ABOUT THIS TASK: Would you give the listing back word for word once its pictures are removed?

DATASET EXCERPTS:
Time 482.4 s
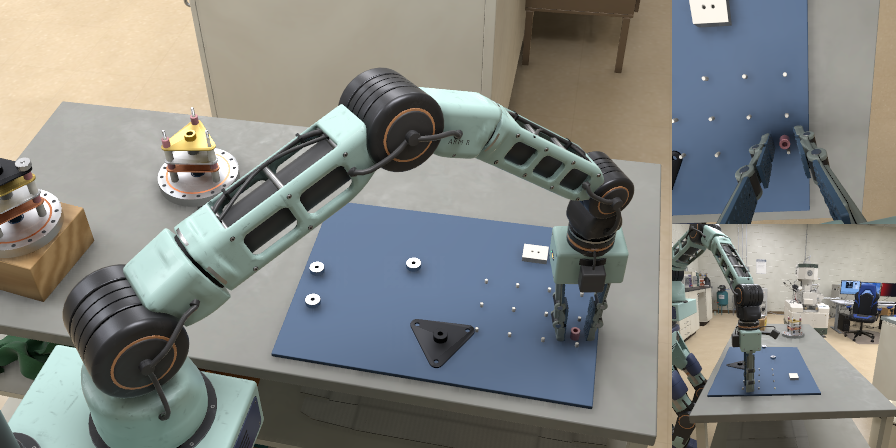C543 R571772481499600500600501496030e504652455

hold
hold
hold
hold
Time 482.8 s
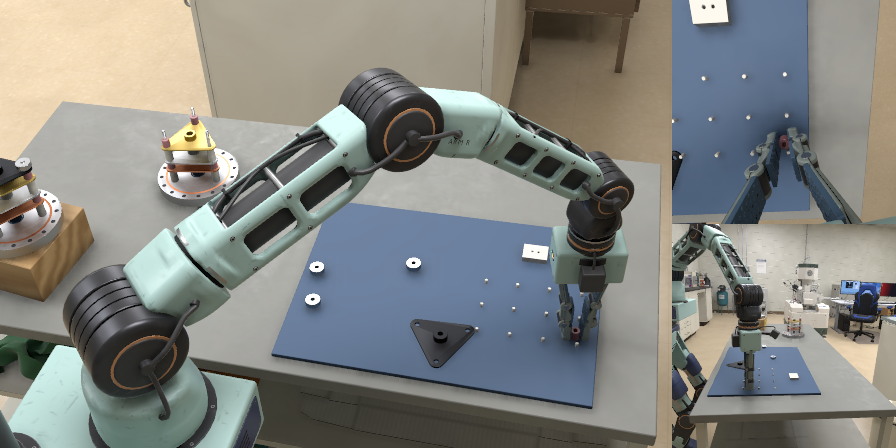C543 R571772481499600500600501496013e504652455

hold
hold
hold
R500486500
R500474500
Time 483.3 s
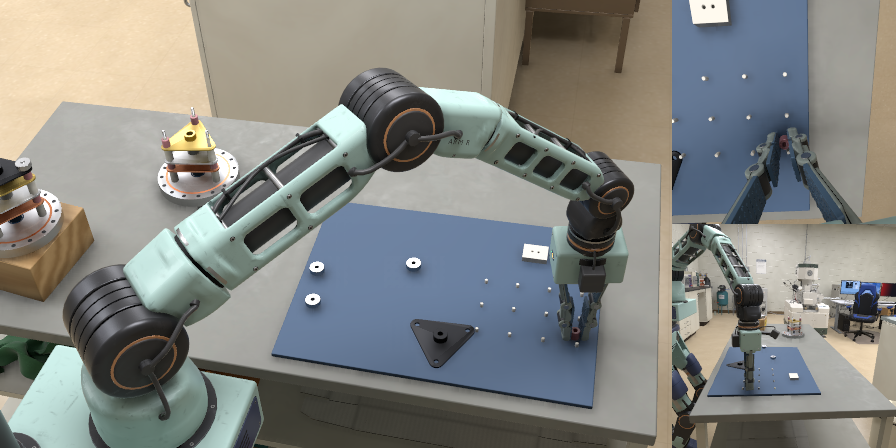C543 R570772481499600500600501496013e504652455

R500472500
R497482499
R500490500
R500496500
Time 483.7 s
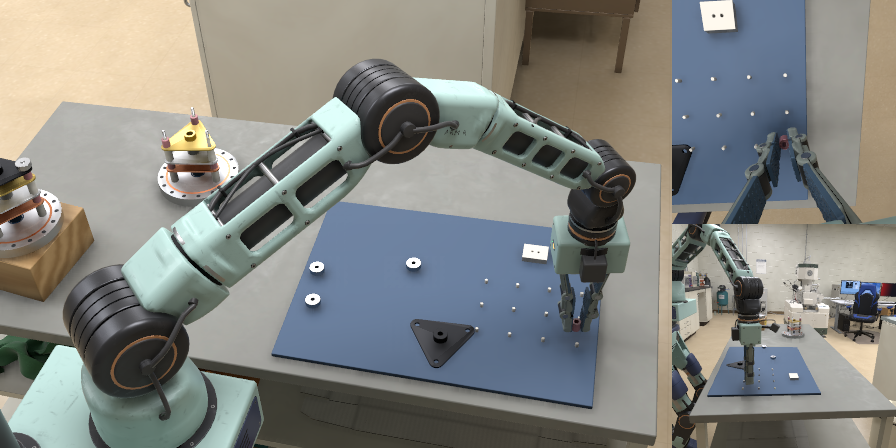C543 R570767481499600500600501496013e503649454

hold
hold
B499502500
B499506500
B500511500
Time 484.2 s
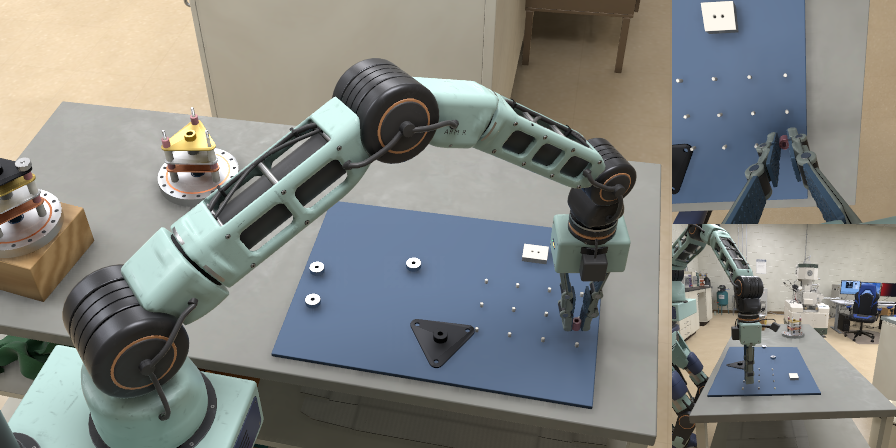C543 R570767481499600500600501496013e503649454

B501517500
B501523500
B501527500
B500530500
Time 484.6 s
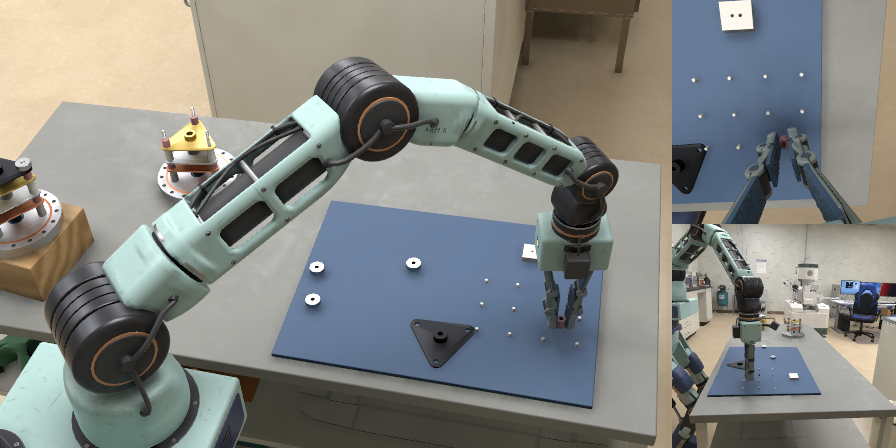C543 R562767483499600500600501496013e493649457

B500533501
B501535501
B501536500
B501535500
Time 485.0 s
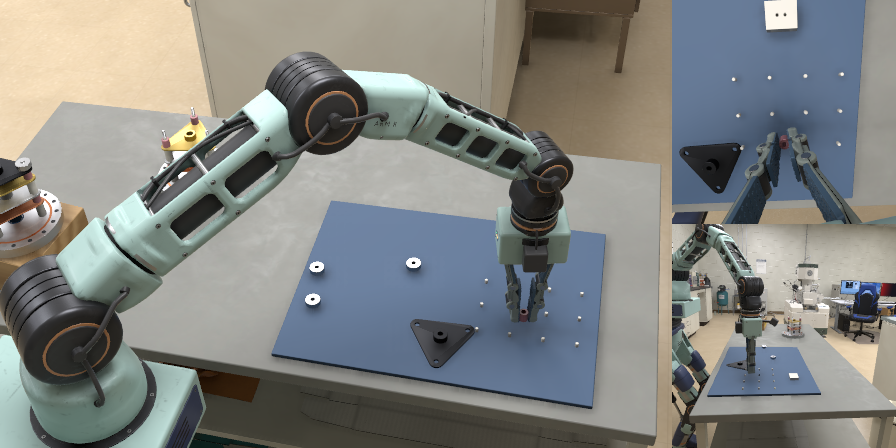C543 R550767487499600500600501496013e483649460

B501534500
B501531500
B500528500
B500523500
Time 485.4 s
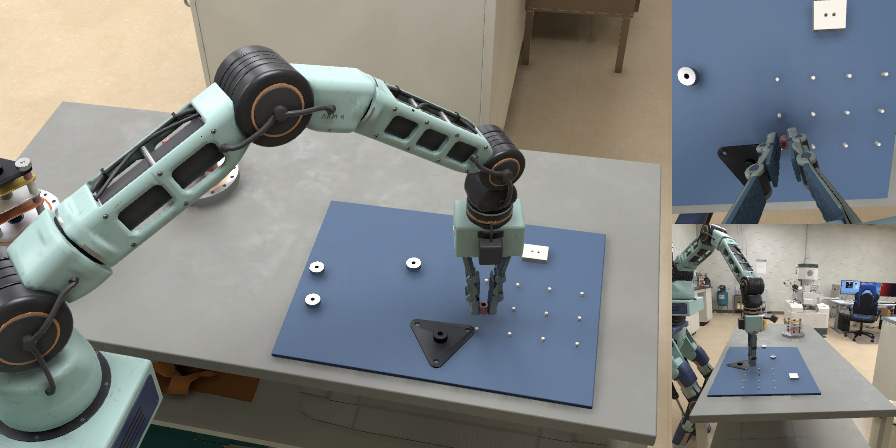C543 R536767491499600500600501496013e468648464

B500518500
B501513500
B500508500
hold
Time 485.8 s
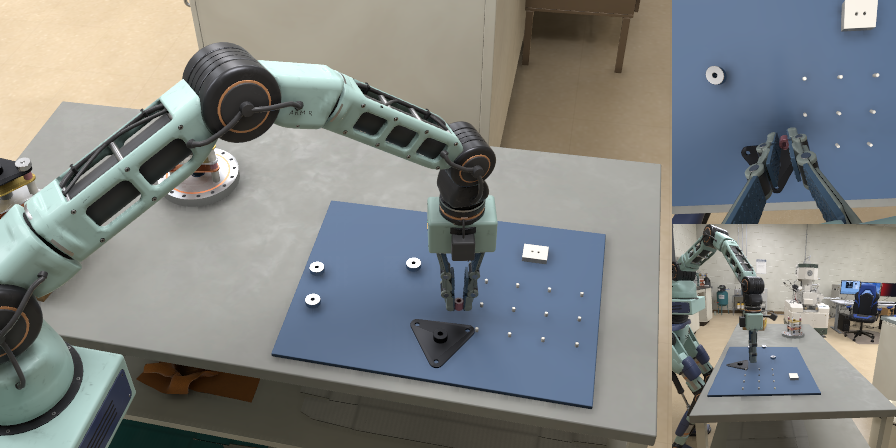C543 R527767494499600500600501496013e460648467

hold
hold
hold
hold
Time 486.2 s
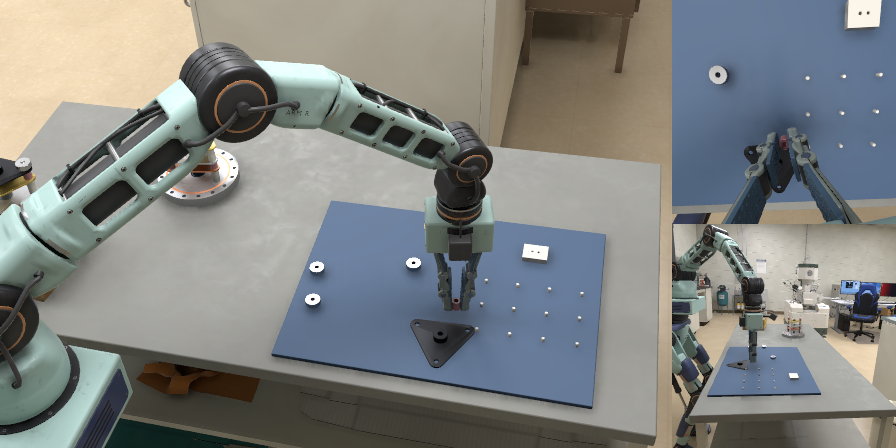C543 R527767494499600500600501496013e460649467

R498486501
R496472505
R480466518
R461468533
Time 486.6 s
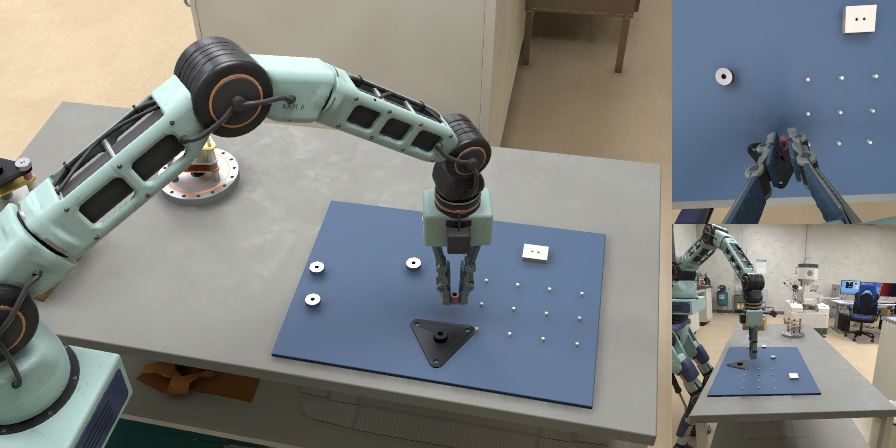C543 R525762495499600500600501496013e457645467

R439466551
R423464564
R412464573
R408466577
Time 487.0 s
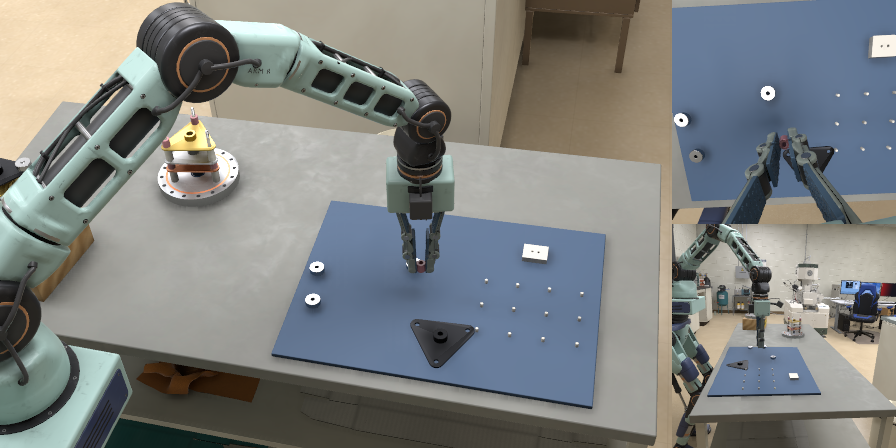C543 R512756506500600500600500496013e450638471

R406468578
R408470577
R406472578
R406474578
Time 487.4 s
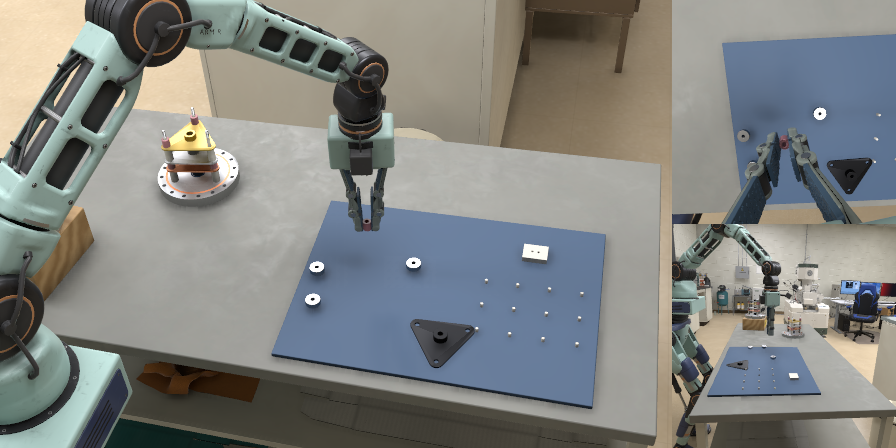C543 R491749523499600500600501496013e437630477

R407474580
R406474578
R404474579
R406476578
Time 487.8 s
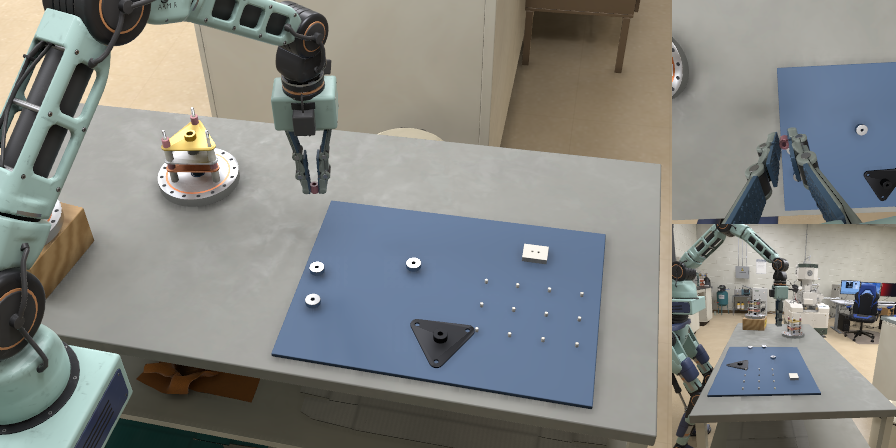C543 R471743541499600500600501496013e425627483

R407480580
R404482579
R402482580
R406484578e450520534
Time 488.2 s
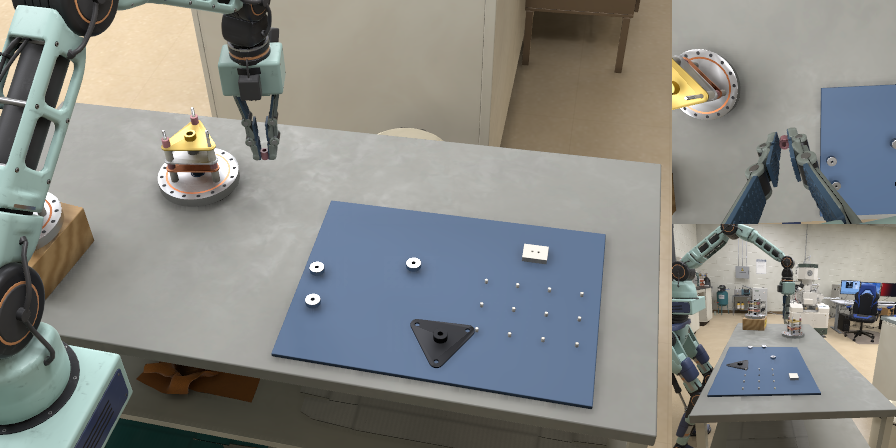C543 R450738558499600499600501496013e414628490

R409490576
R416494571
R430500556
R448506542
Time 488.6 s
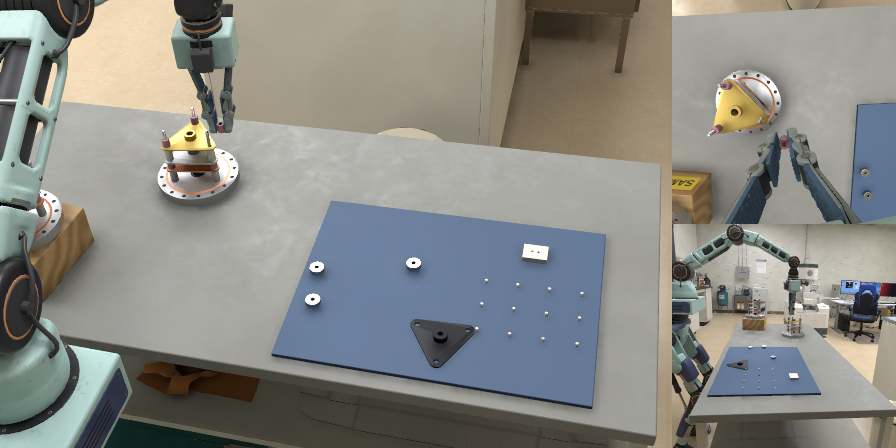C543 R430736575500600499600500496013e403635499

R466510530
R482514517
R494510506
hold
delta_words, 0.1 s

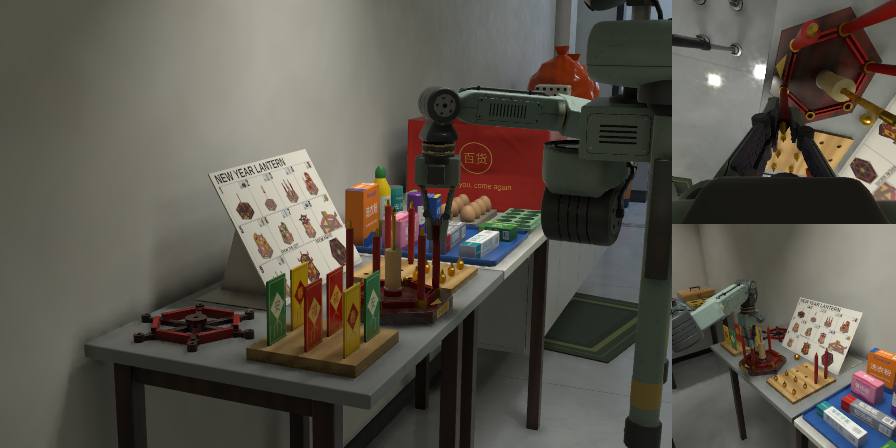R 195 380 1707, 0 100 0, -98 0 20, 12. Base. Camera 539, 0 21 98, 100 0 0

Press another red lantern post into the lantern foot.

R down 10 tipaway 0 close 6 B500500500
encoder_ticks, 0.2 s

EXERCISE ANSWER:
Time 482.4 s
C543 R571772481499600500600501496030e504652455

hold
hold
hold
hold
Time 482.8 s
C543 R571772481499600500600501496013e504652455

hold
hold
hold
R500486500
R500474500
Time 483.3 s
C543 R570772481499600500600501496013e504652455

R500472500
R497482499
R500490500
R500496500
Time 483.7 s
C543 R570767481499600500600501496013e503649454

hold
hold
B499502500
B499506500
B500511500
Time 484.2 s
C543 R570767481499600500600501496013e503649454

B501517500
B501523500
B501527500
B500530500
Time 484.6 s
C543 R562767483499600500600501496013e493649457

B500533501
B501535501
B501536500
B501535500
Time 485.0 s
C543 R550767487499600500600501496013e483649460

B501534500
B501531500
B500528500
B500523500
Time 485.4 s
C543 R536767491499600500600501496013e468648464

B500518500
B501513500
B500508500
hold
Time 485.8 s
C543 R527767494499600500600501496013e460648467

hold
hold
hold
hold
Time 486.2 s
C543 R527767494499600500600501496013e460649467

R498486501
R496472505
R480466518
R461468533
Time 486.6 s
C543 R525762495499600500600501496013e457645467

R439466551
R423464564
R412464573
R408466577
Time 487.0 s
C543 R512756506500600500600500496013e450638471

R406468578
R408470577
R406472578
R406474578
Time 487.4 s
C543 R491749523499600500600501496013e437630477

R407474580
R406474578
R404474579
R406476578
Time 487.8 s
C543 R471743541499600500600501496013e425627483

R407480580
R404482579
R402482580
R406484578e450520534
Time 488.2 s
C543 R450738558499600499600501496013e414628490

R409490576
R416494571
R430500556
R448506542
Time 488.6 s
C543 R430736575500600499600500496013e403635499

R466510530
R482514517
R494510506
hold
delta_words, 0.1 s

R 195 380 1707, 0 100 0, -98 0 20, 12. Base. Camera 539, 0 21 98, 100 0 0

Press another red lantern post into the lantern foot.

R down 10 tipaway 0 close 6 B500500500
encoder_ticks, 0.2 s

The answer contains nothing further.